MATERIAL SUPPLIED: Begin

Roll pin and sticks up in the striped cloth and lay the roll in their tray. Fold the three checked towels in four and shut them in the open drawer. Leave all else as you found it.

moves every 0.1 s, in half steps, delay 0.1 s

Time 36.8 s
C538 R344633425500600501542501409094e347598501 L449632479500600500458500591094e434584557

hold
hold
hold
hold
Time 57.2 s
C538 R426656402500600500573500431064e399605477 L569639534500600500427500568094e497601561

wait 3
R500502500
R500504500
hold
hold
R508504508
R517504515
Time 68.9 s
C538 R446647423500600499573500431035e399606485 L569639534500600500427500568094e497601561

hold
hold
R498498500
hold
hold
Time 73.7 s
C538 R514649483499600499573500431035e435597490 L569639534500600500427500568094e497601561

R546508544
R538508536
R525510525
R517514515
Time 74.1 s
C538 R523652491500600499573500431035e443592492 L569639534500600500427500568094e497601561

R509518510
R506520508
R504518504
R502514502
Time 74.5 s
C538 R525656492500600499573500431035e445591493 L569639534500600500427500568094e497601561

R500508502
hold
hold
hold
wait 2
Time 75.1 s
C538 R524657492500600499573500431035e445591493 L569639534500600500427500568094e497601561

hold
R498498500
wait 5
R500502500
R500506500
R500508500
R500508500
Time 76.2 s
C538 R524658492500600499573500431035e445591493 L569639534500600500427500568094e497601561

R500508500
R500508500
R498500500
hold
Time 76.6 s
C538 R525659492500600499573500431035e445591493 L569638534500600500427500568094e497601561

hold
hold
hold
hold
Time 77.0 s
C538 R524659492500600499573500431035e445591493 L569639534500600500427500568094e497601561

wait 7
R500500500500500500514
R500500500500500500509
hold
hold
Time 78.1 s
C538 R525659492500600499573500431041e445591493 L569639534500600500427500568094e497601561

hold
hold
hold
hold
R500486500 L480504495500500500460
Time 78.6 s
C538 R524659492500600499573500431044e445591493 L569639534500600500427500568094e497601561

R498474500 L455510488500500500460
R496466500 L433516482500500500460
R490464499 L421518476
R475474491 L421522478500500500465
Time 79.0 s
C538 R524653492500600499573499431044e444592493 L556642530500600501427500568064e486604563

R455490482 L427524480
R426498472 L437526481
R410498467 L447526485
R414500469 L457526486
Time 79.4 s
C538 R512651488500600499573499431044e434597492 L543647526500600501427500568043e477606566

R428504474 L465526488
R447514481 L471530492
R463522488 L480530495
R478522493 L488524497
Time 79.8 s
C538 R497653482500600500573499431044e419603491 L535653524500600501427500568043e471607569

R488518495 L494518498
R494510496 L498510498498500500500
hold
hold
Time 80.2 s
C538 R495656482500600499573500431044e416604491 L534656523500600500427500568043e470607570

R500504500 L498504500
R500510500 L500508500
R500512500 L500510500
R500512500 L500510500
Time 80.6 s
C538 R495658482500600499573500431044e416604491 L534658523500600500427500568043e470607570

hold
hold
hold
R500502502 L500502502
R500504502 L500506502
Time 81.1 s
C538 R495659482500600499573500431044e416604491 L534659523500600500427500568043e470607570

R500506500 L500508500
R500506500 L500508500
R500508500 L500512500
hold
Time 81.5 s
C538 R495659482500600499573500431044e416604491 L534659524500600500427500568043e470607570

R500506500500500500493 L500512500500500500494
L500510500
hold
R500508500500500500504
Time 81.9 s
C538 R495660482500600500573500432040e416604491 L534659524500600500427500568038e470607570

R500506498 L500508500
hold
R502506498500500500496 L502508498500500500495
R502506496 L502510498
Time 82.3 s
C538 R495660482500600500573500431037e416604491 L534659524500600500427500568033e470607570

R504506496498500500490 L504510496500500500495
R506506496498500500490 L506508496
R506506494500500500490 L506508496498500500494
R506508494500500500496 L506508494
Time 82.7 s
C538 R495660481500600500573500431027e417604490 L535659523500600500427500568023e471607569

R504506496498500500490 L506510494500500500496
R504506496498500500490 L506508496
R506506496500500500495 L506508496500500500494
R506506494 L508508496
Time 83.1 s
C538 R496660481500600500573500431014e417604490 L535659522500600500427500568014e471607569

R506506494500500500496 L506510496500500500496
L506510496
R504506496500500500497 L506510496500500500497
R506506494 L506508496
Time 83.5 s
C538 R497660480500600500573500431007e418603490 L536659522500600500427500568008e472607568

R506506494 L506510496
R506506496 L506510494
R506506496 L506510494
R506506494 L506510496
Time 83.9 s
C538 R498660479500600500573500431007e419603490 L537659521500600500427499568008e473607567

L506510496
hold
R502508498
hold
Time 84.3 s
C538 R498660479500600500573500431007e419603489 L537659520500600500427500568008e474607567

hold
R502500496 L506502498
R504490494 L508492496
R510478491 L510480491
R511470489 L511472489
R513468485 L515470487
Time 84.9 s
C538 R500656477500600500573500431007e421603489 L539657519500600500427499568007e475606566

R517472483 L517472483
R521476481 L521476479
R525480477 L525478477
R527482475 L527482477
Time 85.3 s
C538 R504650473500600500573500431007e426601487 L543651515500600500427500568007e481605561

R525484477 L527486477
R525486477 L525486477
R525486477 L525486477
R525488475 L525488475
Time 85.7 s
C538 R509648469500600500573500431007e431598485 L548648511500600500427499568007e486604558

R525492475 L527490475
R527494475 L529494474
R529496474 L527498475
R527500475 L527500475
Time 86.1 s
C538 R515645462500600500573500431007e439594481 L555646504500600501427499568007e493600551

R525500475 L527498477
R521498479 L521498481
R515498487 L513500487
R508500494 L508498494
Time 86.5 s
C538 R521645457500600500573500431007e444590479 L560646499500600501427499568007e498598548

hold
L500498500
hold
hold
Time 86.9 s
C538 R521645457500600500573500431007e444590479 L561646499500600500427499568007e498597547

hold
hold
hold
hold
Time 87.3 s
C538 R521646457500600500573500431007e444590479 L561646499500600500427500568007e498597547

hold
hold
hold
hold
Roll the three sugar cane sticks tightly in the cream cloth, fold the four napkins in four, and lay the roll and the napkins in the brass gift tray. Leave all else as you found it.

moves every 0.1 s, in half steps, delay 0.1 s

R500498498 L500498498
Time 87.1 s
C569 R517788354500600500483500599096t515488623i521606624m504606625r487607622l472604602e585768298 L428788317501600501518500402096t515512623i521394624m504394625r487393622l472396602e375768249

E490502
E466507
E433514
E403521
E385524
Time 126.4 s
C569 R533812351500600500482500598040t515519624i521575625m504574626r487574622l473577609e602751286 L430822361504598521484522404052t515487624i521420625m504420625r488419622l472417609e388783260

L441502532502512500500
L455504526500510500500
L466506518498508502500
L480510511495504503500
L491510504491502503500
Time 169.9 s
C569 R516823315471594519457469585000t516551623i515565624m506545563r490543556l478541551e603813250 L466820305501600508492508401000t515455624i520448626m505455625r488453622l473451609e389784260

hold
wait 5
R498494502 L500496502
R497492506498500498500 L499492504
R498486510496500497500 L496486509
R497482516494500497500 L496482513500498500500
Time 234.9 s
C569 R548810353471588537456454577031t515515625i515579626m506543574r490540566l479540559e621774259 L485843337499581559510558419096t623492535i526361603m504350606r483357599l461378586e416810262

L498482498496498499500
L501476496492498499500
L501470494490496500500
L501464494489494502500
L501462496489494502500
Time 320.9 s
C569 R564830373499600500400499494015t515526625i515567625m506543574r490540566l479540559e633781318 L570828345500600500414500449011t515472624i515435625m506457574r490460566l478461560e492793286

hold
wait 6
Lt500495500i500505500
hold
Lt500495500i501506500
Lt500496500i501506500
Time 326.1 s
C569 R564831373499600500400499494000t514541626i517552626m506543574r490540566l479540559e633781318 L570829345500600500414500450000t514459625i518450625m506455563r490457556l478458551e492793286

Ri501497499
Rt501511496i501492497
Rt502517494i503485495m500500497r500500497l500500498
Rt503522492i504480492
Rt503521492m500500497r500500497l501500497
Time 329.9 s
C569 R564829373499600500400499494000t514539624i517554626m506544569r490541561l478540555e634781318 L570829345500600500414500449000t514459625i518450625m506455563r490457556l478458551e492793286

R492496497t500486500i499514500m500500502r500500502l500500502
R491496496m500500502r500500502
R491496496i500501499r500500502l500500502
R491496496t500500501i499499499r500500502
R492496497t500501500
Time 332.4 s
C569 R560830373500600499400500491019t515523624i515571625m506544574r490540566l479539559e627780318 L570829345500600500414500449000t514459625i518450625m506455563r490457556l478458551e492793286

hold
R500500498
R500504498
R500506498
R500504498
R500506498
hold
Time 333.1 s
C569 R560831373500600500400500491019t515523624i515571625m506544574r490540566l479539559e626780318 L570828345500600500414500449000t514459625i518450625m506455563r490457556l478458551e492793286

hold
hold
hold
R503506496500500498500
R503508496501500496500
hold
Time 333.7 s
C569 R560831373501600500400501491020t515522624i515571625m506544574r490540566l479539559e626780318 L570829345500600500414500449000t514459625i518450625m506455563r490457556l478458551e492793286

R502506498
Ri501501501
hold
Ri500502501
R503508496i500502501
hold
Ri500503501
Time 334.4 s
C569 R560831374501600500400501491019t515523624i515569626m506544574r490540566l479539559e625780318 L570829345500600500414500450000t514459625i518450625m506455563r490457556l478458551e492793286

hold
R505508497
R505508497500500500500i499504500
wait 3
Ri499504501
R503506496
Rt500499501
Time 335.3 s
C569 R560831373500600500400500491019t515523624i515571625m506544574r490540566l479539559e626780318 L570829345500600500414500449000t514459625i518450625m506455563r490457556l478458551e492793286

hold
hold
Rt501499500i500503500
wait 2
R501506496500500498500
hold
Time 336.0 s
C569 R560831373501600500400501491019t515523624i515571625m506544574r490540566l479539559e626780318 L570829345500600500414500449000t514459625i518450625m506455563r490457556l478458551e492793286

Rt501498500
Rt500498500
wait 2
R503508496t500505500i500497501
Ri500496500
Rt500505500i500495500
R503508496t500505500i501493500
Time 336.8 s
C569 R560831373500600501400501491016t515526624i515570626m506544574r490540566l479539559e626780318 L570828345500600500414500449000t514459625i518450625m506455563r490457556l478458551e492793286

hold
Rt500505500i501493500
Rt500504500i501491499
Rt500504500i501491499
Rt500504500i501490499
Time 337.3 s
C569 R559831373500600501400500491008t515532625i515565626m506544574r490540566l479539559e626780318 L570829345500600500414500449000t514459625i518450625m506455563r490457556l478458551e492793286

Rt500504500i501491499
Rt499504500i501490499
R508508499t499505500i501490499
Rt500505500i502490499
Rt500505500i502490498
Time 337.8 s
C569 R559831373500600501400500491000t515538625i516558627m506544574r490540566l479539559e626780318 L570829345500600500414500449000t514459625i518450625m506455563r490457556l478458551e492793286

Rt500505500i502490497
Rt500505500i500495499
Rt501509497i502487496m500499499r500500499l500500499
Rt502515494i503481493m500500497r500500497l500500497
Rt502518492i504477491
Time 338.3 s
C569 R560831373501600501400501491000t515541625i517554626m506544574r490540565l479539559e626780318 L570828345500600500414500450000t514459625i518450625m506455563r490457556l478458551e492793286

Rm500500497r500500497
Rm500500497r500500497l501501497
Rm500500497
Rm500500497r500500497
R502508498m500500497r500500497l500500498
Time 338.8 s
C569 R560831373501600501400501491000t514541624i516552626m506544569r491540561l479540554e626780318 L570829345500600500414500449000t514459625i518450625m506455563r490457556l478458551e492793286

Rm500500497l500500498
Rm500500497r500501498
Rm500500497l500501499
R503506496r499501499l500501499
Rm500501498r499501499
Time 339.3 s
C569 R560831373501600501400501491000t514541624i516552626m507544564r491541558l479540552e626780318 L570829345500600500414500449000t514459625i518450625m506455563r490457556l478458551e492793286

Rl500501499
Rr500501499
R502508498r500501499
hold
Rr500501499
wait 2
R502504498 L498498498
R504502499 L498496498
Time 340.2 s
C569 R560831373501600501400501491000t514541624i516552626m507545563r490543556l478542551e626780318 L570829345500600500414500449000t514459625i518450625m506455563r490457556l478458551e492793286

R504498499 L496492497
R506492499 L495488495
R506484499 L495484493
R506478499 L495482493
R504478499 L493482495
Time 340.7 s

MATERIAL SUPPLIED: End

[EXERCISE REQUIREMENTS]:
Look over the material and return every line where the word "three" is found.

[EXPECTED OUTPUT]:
Roll pin and sticks up in the striped cloth and lay the roll in their tray. Fold the three checked towels in four and shut them in the open drawer. Leave all else as you found it.
Roll the three sugar cane sticks tightly in the cream cloth, fold the four napkins in four, and lay the roll and the napkins in the brass gift tray. Leave all else as you found it.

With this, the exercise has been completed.